目前有大量证据表明β淀粉样肽对神经元有毒性,其细胞毒性作用可归因于与β淀粉样肽25 - 35(GSNKGAIIGLM)相对应的结构域。我们最近发现,丝氨酸蛋白酶抑制剂(serpin)-酶复合物受体(SEC-R)最初被确定为可结合α1-抗胰蛋白酶(α1-AT)和其他丝氨酸蛋白酶抑制剂,它也能识别β淀粉样肽25 - 35结构域。事实上,通过识别β淀粉样肽25 - 35结构域,SEC-R介导可溶性β淀粉样肽在细胞表面的结合、内化及降解。在本研究中,我们探究了SEC-R介导β淀粉样肽神经毒性作用的可能性。制备了一系列基于β淀粉样肽和α1-AT序列的肽,这些肽可溶于二甲基亚砜或不溶于水,并对其进行SEC-R结合检测、对原代培养的神经元PC12细胞和小鼠皮质神经元的细胞毒性检测以及十二烷基硫酸钠-聚丙烯酰胺凝胶电泳(SDS-PAGE)分析中的聚集检测。结果表明,溶于二甲基亚砜的β淀粉样肽25 - 35和β淀粉样肽1 - 40竞争结合SEC-R,无毒,且在SDS-PAGE分析中以单体形式迁移。相比之下,在水中老化的相同肽不竞争结合SEC-R,但有毒,且在SDS-PAGE中以聚集体形式迁移。全D型β淀粉样肽25 - 35根本不被SEC-R识别,但保留了全部毒性/聚集特性。
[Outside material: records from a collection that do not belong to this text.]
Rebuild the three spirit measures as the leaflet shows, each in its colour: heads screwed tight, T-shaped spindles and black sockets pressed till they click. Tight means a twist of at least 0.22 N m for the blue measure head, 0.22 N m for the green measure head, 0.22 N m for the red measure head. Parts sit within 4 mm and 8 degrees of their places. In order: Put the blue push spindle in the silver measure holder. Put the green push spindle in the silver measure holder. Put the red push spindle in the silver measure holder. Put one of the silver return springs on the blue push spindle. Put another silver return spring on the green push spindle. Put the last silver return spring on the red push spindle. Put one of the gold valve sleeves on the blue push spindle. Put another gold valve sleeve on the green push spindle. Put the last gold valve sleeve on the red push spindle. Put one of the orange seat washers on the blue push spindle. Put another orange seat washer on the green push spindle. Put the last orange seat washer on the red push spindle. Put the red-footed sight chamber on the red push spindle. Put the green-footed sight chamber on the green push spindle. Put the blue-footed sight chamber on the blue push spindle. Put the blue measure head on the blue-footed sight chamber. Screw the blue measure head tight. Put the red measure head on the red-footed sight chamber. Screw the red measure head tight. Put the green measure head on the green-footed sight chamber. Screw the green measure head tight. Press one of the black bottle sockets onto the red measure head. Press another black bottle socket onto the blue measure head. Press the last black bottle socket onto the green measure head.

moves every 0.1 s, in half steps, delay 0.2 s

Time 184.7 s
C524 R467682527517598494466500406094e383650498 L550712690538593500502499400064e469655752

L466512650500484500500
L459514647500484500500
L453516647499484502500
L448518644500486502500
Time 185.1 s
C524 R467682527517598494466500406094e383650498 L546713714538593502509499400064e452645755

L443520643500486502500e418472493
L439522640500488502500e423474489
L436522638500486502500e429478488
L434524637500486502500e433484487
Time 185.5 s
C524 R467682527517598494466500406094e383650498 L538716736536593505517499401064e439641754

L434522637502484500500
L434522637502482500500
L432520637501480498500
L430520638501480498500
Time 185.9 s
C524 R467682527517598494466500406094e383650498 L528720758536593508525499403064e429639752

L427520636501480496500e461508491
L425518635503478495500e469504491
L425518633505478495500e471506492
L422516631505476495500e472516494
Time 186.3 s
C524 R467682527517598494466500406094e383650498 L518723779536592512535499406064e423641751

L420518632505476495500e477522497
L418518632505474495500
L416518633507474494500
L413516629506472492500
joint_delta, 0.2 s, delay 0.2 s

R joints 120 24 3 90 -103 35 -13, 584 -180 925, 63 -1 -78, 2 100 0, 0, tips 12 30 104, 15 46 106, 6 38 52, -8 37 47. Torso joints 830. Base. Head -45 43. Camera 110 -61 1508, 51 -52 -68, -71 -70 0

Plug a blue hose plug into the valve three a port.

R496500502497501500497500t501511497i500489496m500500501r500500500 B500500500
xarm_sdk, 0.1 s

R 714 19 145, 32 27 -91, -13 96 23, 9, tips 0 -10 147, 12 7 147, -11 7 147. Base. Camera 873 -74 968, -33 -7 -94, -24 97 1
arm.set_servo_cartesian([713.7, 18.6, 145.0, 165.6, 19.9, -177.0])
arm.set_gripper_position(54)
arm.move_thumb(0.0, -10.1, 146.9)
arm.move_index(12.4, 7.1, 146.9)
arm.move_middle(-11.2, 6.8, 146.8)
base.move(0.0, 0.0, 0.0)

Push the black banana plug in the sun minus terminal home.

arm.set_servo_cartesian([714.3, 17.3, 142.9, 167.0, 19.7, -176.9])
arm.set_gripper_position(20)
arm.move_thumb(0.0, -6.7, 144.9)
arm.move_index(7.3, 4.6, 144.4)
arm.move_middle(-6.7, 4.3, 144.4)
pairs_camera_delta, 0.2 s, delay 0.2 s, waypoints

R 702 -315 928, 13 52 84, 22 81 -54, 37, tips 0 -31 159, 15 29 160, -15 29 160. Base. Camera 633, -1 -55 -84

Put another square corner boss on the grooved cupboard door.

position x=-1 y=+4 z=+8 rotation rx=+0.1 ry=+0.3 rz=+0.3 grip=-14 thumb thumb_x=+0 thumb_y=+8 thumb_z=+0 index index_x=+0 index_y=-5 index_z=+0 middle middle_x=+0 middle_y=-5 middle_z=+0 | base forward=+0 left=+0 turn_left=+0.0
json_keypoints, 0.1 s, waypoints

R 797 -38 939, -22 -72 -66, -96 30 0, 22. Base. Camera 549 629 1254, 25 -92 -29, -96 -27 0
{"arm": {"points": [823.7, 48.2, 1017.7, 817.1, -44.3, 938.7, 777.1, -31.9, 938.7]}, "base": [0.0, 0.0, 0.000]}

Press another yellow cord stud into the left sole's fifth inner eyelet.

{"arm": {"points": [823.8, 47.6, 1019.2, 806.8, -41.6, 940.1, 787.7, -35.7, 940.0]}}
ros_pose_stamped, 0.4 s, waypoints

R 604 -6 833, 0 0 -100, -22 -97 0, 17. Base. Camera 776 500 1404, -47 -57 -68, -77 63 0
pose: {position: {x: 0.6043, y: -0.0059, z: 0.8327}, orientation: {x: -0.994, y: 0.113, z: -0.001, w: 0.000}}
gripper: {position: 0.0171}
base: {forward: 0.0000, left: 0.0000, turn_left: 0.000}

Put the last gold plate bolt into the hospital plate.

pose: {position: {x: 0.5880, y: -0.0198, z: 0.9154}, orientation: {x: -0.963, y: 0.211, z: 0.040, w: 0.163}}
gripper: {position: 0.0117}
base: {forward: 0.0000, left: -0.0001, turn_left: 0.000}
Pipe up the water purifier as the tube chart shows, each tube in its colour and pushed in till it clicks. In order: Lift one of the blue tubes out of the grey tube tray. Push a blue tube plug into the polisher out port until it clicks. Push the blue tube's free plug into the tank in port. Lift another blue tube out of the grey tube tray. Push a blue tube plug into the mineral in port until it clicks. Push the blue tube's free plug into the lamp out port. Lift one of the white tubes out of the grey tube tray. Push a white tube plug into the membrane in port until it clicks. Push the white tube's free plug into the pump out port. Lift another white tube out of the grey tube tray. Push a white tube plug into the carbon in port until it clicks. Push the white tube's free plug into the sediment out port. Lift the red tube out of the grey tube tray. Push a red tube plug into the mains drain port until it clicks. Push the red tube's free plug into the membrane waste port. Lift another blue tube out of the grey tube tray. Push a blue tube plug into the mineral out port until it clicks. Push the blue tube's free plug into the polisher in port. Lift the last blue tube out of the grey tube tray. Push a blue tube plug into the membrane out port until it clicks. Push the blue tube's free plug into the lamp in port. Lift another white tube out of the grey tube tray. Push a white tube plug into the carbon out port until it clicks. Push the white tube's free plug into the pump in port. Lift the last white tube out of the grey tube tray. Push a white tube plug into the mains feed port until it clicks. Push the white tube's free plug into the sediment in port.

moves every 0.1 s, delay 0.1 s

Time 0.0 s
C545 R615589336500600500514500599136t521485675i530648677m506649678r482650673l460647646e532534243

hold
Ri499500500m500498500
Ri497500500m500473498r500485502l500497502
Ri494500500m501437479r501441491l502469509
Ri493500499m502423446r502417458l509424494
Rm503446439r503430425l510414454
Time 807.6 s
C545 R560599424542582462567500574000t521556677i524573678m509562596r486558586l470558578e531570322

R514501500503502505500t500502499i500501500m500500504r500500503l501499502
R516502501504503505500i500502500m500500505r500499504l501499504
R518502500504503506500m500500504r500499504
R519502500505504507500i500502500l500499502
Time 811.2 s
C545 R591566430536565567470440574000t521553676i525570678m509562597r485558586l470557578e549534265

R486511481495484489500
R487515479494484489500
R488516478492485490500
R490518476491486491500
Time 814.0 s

使用一系列缺失、取代和嵌合的β淀粉样肽/α1-AT肽,毒性与聚集密切相关,但与SEC-R识别关系不大。在对聚集的β淀粉样肽25 - 35的毒性作用产生抗性的PC12细胞亚克隆中,与亲代PC12细胞系相比,每个细胞中SEC-R分子数量增加了2.5 - 3倍。这些数据表明,SEC-R不介导聚集的β淀粉样肽的细胞毒性作用。相反,如果可溶性β淀粉样肽被证明是不溶性有毒肽的体内前体,SEC-R可能通过介导可溶性单体β淀粉样肽的清除和分解代谢发挥保护作用。